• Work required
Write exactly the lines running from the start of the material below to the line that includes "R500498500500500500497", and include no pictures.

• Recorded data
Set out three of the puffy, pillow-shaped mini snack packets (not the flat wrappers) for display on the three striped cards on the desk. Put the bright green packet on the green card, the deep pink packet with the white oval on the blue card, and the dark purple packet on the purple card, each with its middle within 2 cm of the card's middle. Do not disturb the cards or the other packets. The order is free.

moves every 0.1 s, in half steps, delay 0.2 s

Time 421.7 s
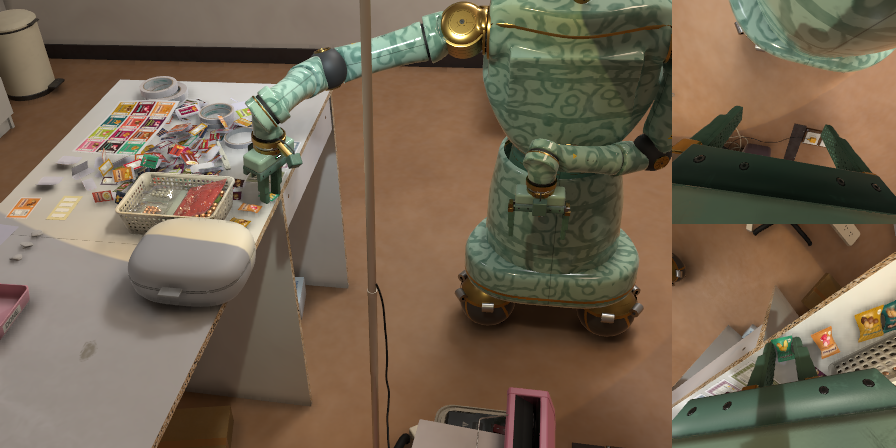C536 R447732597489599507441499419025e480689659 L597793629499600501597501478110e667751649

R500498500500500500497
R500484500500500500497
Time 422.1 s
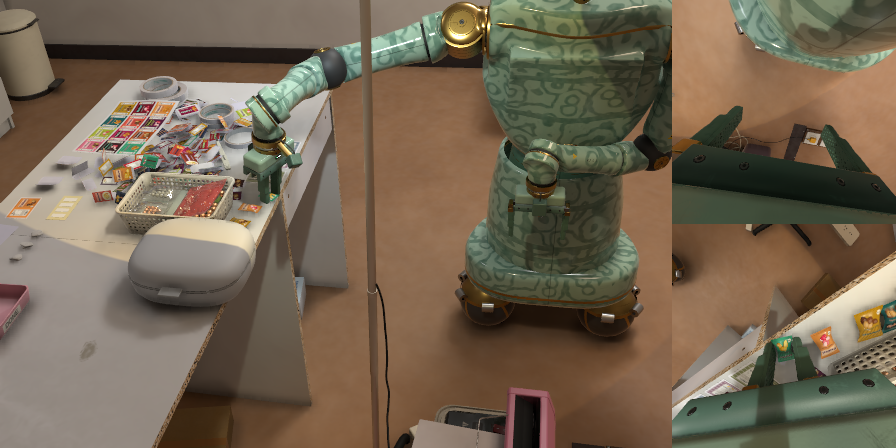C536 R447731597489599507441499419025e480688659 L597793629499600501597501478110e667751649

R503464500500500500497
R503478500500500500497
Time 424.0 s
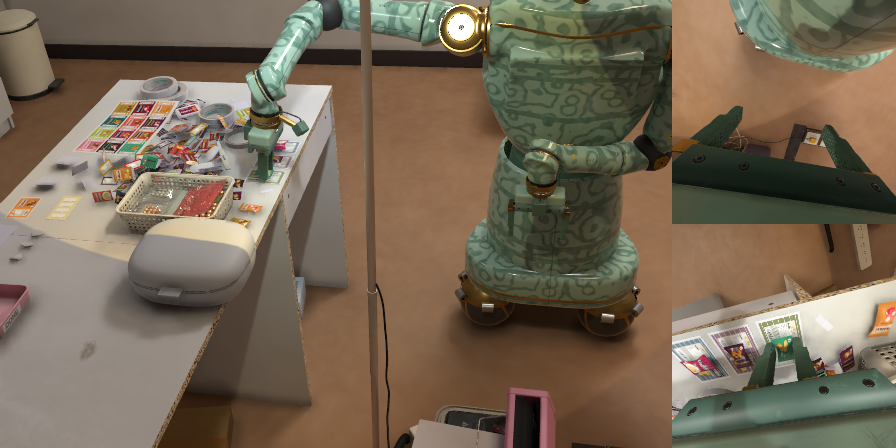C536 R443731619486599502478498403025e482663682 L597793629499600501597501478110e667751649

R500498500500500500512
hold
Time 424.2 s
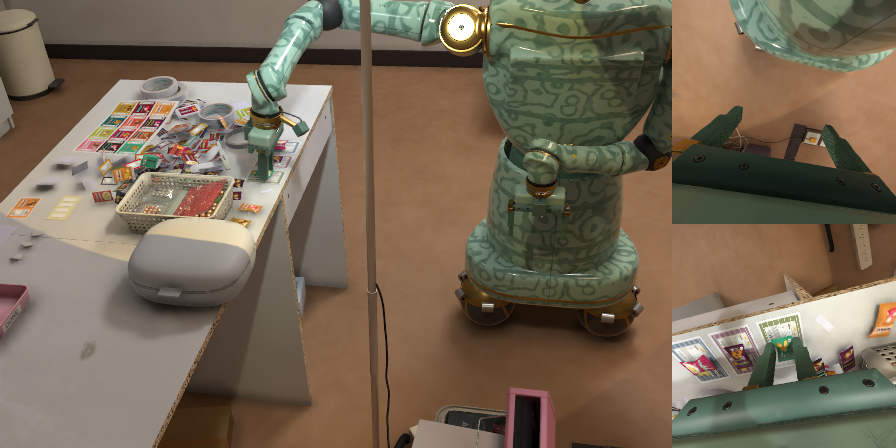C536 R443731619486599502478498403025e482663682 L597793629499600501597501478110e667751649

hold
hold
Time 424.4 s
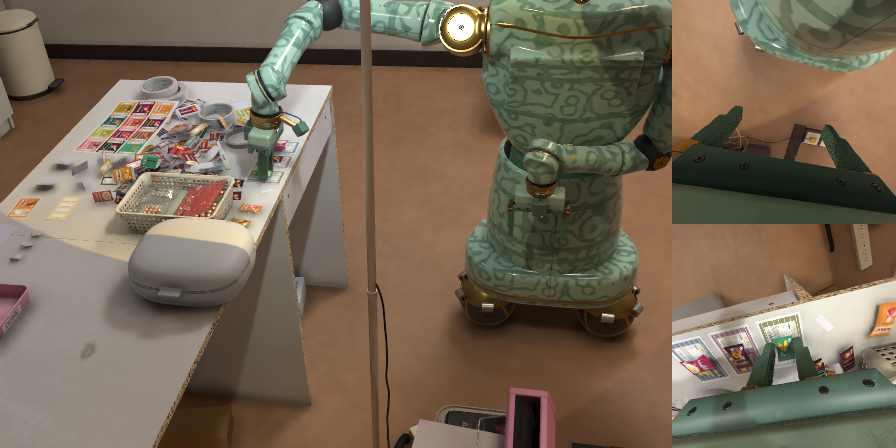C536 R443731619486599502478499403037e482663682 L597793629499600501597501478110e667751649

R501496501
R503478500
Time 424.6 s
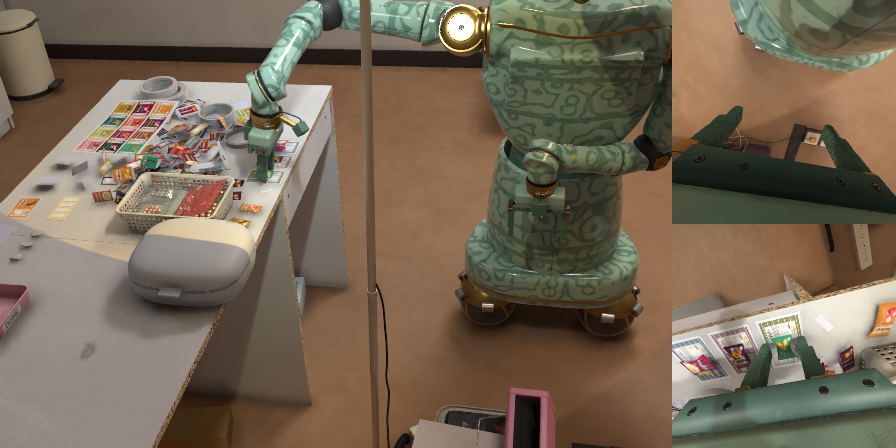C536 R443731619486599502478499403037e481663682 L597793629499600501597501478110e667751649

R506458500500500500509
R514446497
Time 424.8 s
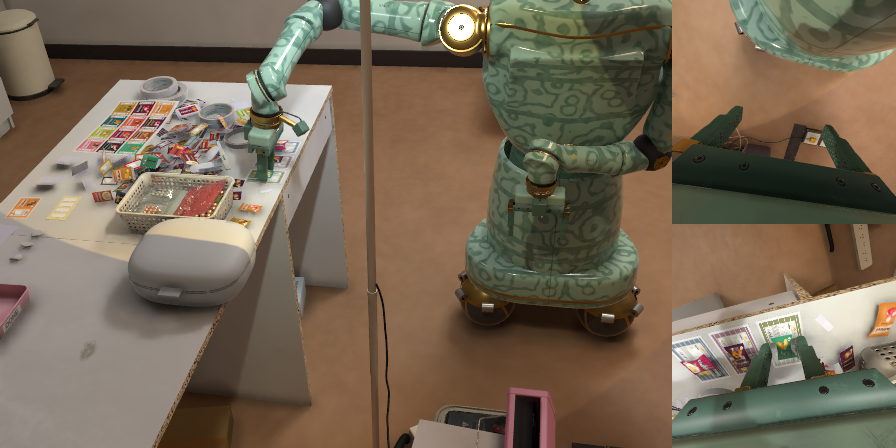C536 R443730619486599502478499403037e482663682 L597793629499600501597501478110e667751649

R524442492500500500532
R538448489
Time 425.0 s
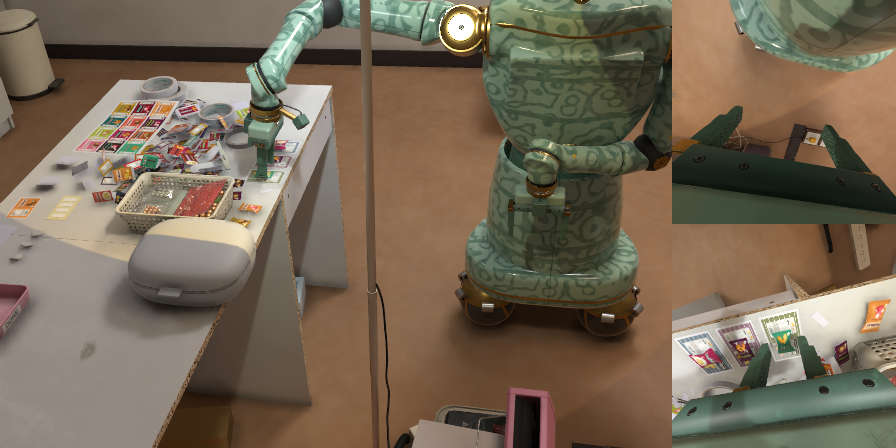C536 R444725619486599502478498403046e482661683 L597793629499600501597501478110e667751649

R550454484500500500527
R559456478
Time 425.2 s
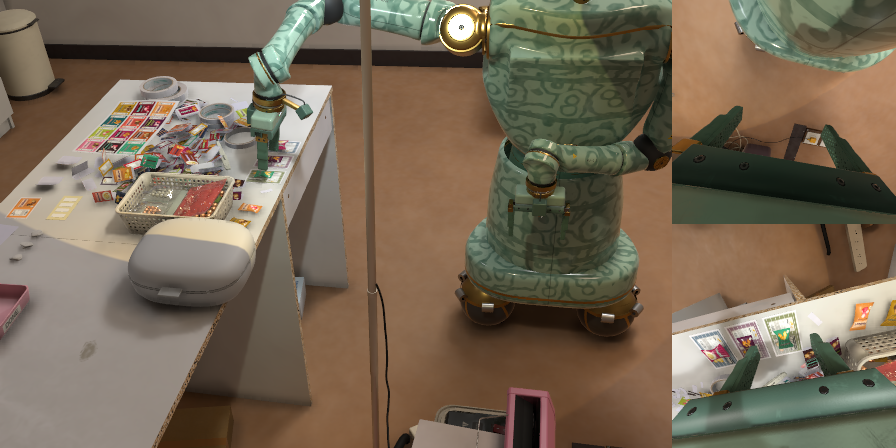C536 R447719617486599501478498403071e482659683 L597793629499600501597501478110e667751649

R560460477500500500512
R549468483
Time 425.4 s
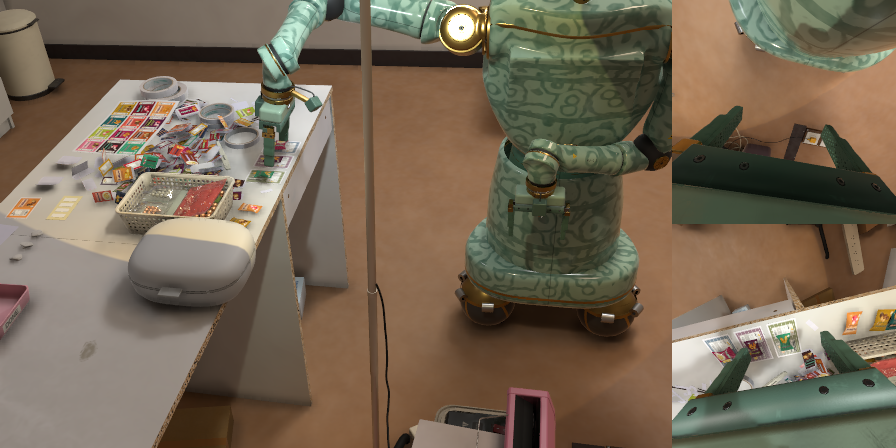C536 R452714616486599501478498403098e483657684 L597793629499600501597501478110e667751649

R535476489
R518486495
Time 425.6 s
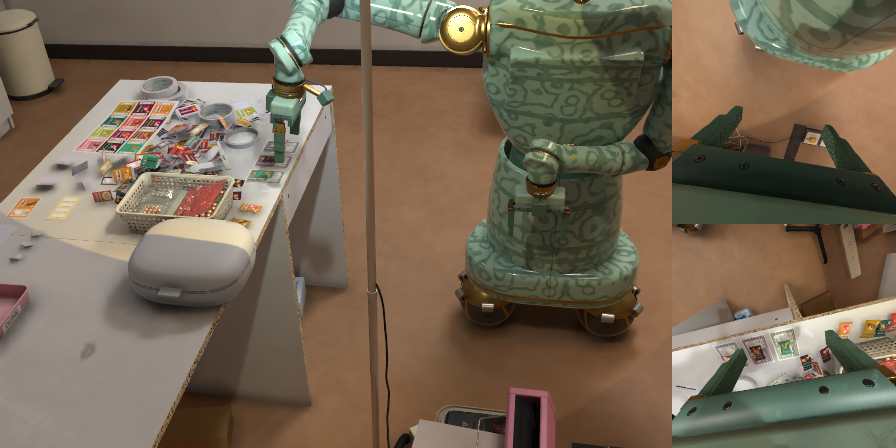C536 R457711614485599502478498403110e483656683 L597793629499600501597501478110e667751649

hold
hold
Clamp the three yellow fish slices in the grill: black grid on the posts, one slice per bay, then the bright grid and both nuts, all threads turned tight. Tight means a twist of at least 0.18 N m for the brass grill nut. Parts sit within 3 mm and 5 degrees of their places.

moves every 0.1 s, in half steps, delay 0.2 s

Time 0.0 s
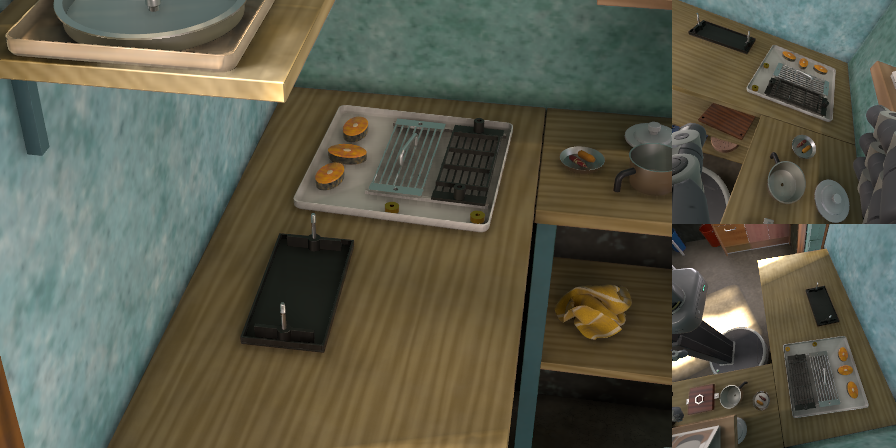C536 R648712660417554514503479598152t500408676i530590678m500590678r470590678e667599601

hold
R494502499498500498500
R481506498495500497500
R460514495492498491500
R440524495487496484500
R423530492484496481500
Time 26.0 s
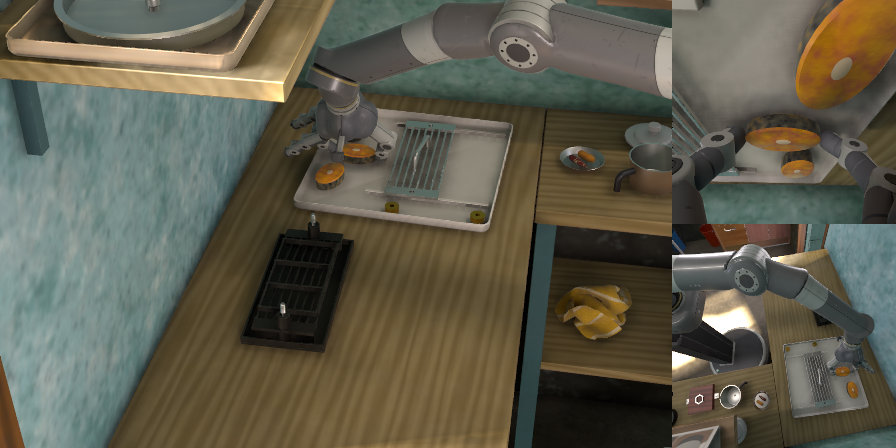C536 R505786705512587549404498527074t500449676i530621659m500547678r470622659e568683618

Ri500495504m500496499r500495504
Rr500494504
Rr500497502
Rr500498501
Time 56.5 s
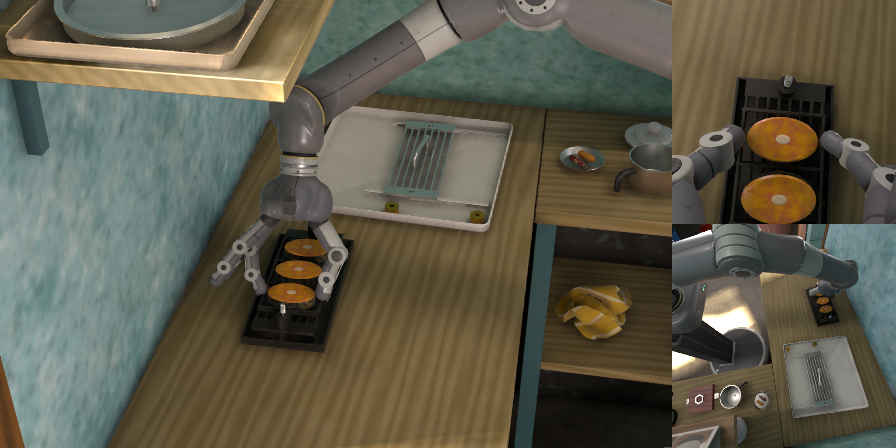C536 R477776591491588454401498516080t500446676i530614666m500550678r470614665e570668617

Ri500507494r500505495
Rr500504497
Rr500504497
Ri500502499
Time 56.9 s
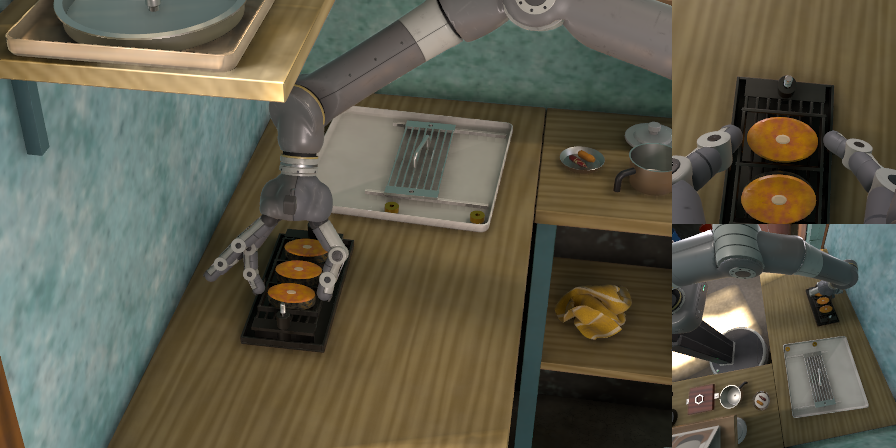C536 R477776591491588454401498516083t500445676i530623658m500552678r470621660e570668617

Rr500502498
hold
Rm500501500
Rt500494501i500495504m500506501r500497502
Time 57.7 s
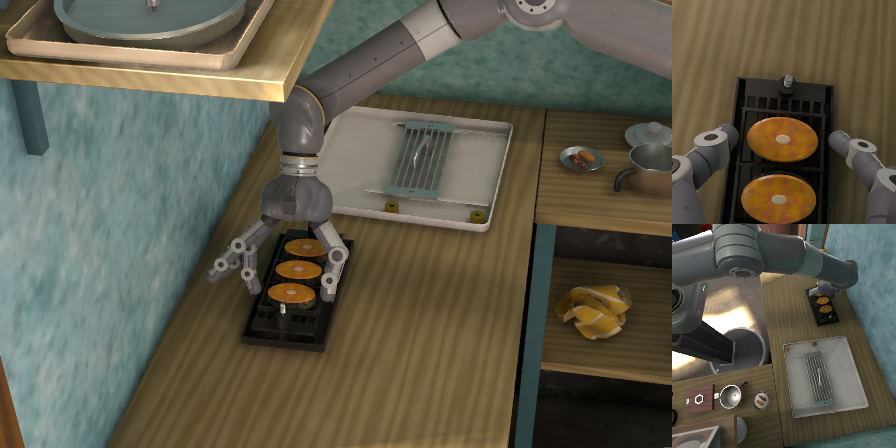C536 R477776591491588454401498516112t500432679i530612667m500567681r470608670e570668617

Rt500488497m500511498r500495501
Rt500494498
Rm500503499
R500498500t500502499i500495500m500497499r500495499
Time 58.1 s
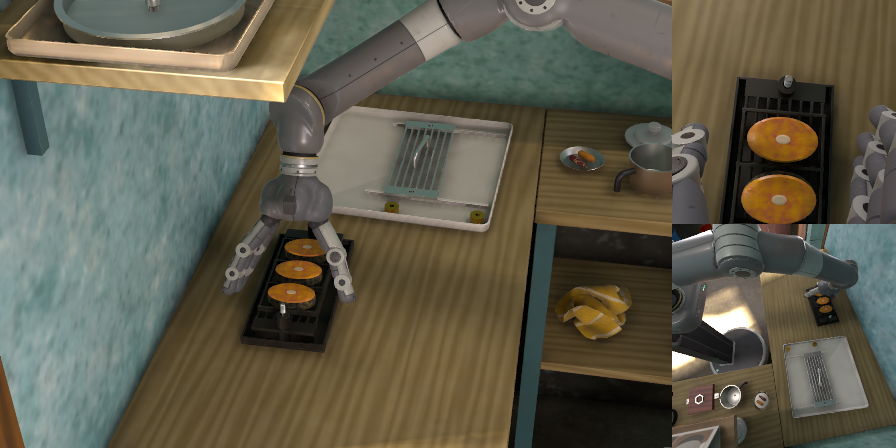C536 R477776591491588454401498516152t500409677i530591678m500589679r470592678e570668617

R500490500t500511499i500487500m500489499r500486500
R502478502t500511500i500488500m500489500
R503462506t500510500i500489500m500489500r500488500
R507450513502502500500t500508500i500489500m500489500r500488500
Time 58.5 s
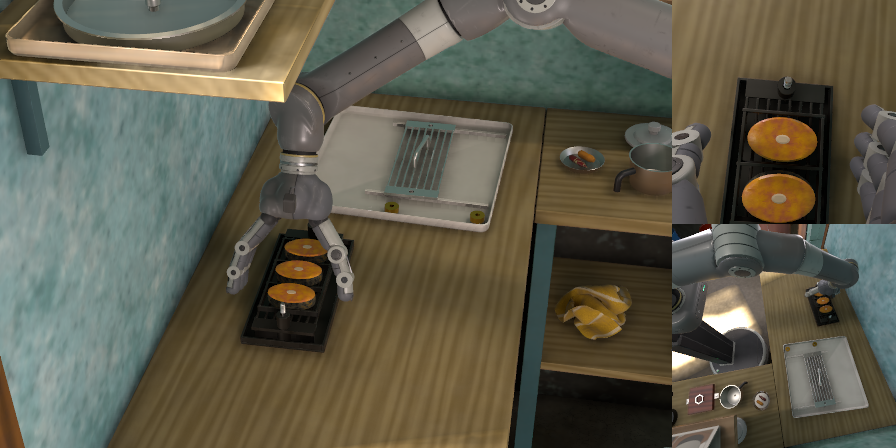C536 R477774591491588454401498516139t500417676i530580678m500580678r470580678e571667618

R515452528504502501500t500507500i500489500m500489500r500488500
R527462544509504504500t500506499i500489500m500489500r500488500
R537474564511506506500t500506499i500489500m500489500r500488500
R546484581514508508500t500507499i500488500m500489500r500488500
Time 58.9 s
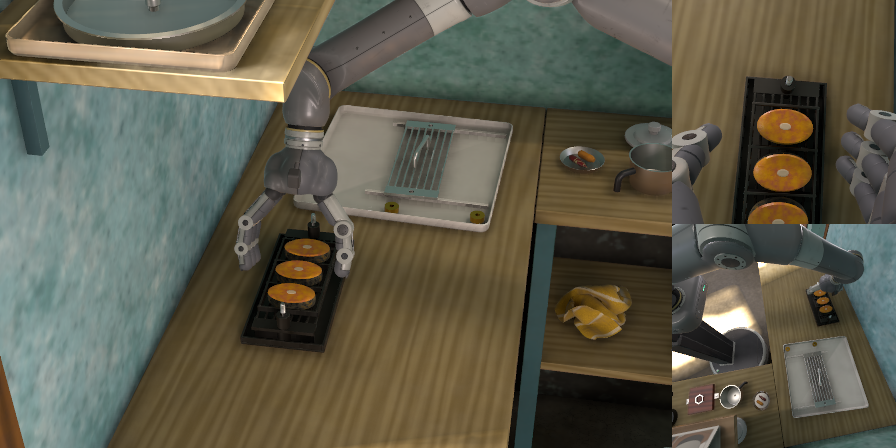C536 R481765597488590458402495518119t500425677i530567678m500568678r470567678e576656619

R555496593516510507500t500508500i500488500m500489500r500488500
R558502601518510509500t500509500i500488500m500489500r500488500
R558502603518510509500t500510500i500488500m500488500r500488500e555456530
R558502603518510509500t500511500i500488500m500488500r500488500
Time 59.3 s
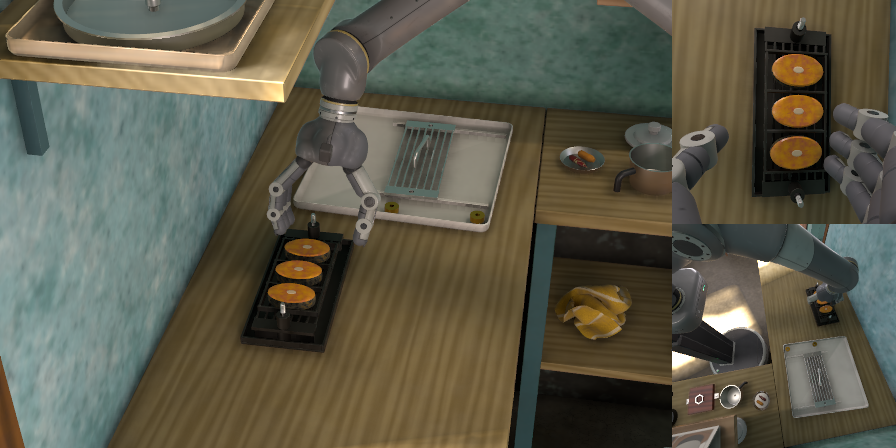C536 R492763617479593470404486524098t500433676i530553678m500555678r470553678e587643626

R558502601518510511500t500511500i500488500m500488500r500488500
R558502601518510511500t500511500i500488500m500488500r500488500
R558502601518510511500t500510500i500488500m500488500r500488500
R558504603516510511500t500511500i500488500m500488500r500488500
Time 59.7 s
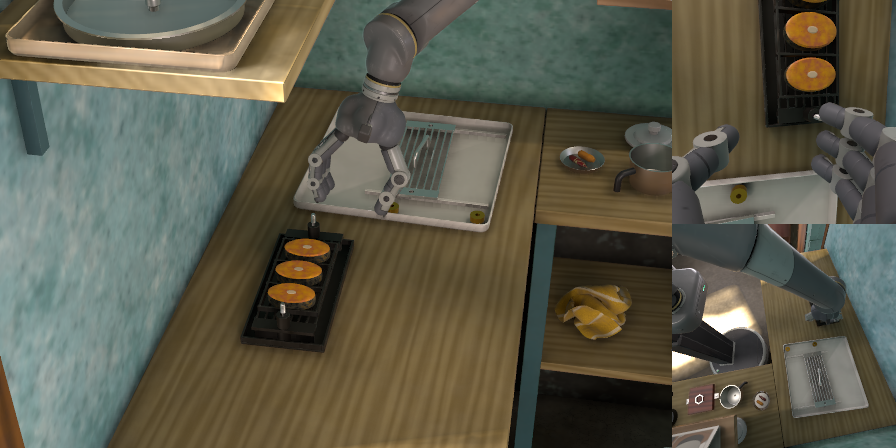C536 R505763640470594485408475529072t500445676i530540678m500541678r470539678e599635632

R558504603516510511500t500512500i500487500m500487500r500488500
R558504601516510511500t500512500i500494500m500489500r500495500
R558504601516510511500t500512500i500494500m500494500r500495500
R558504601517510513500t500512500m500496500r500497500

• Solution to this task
Set out three of the puffy, pillow-shaped mini snack packets (not the flat wrappers) for display on the three striped cards on the desk. Put the bright green packet on the green card, the deep pink packet with the white oval on the blue card, and the dark purple packet on the purple card, each with its middle within 2 cm of the card's middle. Do not disturb the cards or the other packets. The order is free.

moves every 0.1 s, in half steps, delay 0.2 s

Time 421.7 s
C536 R447732597489599507441499419025e480689659 L597793629499600501597501478110e667751649

R500498500500500500497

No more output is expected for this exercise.